パー券問題→安倍派外しで「政治大荒れ」の日本だが…株価への影響は【経済の専門家が解説】
連日多くのメディアで報道されている「政治資金パーティ券問題」。検察は過去の大スキャンダル並みの捜査体制を取り、また岸田首相は、組織的に裏金を作っていたとみられる「安倍派」を相次いで閣僚から外し、交代させる方針を決めました。このようななか、急激な政策転換による日本経済や株価への影響はあるのでしょうか。株式会社武者リサーチ代表の武者陵司氏が解説します。

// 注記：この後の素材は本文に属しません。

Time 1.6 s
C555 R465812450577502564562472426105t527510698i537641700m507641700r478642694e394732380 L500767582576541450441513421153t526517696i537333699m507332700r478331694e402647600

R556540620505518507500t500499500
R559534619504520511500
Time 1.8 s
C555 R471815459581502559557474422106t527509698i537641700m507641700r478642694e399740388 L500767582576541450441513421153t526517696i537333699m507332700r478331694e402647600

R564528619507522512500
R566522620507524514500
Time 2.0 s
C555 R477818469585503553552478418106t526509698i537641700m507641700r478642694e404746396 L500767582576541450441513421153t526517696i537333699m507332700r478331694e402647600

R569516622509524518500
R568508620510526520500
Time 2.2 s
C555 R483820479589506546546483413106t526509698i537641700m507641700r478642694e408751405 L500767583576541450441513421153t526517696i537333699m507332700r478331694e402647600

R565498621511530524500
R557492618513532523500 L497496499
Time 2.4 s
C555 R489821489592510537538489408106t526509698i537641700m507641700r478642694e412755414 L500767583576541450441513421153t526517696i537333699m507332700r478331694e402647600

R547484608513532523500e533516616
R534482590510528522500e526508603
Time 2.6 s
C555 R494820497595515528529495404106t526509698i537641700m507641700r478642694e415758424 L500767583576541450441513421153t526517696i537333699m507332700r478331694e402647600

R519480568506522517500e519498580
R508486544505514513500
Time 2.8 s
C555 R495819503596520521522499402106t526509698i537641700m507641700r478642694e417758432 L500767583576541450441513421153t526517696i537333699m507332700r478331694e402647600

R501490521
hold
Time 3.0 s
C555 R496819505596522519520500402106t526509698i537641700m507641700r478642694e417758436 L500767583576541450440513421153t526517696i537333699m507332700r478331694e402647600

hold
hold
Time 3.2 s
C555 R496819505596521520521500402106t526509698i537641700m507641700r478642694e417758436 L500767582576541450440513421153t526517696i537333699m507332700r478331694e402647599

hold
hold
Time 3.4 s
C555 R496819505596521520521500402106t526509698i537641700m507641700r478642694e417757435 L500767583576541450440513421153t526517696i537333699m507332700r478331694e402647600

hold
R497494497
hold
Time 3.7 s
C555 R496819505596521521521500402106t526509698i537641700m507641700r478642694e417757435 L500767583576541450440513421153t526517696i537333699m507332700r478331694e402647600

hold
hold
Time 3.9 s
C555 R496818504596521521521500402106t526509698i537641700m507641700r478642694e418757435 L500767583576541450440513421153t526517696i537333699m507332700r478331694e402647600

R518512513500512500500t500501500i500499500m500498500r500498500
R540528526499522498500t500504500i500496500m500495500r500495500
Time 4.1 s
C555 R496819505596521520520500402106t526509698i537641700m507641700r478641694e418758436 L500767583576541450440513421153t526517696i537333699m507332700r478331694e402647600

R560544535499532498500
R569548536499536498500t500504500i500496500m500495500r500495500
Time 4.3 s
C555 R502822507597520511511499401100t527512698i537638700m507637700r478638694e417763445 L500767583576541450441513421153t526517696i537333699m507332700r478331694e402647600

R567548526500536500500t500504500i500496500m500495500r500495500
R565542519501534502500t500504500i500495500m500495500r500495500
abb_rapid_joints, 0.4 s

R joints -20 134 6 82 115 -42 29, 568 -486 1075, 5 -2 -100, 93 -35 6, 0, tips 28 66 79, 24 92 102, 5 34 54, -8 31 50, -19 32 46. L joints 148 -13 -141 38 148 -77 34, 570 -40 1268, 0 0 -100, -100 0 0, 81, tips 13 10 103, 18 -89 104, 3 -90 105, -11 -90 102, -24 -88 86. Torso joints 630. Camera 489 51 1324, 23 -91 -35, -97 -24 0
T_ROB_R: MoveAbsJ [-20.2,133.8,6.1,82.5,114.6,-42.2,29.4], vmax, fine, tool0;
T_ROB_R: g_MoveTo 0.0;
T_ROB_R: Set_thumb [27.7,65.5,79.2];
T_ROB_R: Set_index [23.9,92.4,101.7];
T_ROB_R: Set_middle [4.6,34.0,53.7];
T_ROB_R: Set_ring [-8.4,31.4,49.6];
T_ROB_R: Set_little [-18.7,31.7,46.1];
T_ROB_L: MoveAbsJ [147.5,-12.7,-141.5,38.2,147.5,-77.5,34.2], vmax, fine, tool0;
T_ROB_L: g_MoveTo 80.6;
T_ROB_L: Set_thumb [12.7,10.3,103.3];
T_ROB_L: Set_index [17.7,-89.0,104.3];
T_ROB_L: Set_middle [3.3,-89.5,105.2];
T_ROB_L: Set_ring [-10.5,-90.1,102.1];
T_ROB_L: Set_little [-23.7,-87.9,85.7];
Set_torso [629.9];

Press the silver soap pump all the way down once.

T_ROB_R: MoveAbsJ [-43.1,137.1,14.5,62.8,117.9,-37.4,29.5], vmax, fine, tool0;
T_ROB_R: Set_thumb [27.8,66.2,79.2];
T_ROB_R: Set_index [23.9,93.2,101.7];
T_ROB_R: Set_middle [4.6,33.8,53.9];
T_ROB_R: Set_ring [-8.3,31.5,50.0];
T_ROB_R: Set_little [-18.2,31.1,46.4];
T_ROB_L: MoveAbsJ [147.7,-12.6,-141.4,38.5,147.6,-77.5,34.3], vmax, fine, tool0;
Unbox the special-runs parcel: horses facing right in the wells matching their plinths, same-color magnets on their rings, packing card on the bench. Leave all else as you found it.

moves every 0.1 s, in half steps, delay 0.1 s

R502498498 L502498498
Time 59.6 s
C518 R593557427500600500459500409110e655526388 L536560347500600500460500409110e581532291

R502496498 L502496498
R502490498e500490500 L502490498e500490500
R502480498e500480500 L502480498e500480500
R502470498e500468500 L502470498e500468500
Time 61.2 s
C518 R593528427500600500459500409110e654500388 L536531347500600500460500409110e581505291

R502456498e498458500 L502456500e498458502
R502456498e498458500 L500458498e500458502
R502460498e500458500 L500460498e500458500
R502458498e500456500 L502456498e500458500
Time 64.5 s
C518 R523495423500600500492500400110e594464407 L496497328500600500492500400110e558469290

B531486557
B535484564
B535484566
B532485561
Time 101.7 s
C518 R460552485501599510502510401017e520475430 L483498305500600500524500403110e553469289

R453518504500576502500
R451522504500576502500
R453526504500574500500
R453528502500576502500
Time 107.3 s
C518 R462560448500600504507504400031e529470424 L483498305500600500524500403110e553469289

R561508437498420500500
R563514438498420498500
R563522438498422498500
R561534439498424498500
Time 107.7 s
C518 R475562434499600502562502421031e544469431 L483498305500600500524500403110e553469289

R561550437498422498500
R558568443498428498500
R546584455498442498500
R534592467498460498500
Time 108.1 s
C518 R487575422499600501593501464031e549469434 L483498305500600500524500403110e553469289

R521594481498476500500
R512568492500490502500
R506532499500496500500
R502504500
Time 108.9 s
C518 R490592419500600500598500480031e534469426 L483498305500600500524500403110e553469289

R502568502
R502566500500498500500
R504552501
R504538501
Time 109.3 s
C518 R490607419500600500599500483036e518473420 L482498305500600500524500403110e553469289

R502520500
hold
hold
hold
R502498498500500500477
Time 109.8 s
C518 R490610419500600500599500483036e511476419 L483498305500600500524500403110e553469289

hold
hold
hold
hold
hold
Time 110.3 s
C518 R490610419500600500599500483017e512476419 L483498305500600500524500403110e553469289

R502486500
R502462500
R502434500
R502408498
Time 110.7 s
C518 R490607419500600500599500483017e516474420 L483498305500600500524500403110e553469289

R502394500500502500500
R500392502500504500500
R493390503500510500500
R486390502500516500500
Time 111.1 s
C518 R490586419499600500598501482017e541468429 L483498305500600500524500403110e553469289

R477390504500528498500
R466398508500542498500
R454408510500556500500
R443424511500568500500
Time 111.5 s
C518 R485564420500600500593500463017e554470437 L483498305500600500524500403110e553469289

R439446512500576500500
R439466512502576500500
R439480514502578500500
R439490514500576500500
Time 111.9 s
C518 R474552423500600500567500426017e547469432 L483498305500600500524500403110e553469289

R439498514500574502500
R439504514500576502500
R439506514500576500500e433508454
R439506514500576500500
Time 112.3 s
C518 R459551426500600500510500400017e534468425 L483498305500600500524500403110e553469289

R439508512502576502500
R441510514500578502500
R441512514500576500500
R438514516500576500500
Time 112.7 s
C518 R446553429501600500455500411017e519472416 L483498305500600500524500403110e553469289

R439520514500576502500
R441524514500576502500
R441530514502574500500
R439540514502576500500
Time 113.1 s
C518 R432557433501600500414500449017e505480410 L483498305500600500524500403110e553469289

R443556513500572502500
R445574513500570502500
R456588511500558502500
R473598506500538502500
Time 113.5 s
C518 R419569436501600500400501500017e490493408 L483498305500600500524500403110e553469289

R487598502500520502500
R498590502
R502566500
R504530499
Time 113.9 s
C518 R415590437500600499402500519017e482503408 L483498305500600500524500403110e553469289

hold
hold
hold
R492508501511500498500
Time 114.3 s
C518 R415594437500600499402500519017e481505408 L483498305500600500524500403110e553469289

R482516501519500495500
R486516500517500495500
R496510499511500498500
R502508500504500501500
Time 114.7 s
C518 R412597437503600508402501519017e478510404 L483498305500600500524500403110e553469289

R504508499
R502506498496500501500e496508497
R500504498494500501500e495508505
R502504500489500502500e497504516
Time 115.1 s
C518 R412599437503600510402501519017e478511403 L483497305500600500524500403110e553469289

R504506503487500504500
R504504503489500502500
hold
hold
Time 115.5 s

「パー券問題」を受けて“安倍派外し”…アベノミクスの展開は
米国で12月13日NYダウが史上最高値を更新するなか、突如日本で政変が起きた。パーティ券販売収入のキックバックが政治資金として収支報告書に記載されていなかった。 金額は安倍派合計で5年間数億円という少額、脱税容疑としては少額すぎる。また贈収賄、選挙買収等悪質なものではない。裏金には違いないが犯罪として立件に値するか微妙である。また安倍派以外にも政治資金不記載は蔓延しているとも噂されている。検察は捜査員50人投入という過去の大スキャンダル並みの捜査体制を取っている。 事実関係がいまだ確定していないなかで、岸田首相は安倍派の閣僚、副大臣、自民党執行部を軒並み更迭、安部派外しに舵を切った。最大派閥安倍派の更迭はいままでの政策論争の中枢にいた安倍派つぶしと見られても仕方がない。その背景に安倍元首相が執拗に批判してきた財務省の反撃があるとも、噂されている。 この政変が政策の転換、岸田氏が基本的に継承してきたアベノミクスの修正に結び付くのか、が問われる。 アベノミクスは大胆な金融政策、機動的な財政政策、民間投資を喚起する成長戦略の3本柱であるが、この第1の矢、第2の矢に変化が出てくるかもしれない、デフレ脱却、成長軌道回復が確かになったあとでの修正であればいいが、性急な政策転換の可能性が出てきたとすればそれは要注意、株価にもネガティブかもしれない。 「積極財政」から「財政規律重視」への転換はあるか 想定されるもっとも大きな変化は財政政策であろう。亡き安倍氏の遺志を継いで積極財政論の先鋒を担ったのは安倍派の萩生田政調会長、世耕自民党参院幹事長等であった。防衛予算をGDP比2%に押し上げるにあたっての財源として国債発行か、増税か大きく見解が分かれた。 24年度の与党税制改正大綱には防衛費増額に伴う増税は明記されない見通しであるが、次年度以降、財政規律が巻き返す可能性が高まった。アベノミクスから財政規律・増税路線への転換が起こるとすれば、それは日本経済と株式にとって一大懸念要因となる。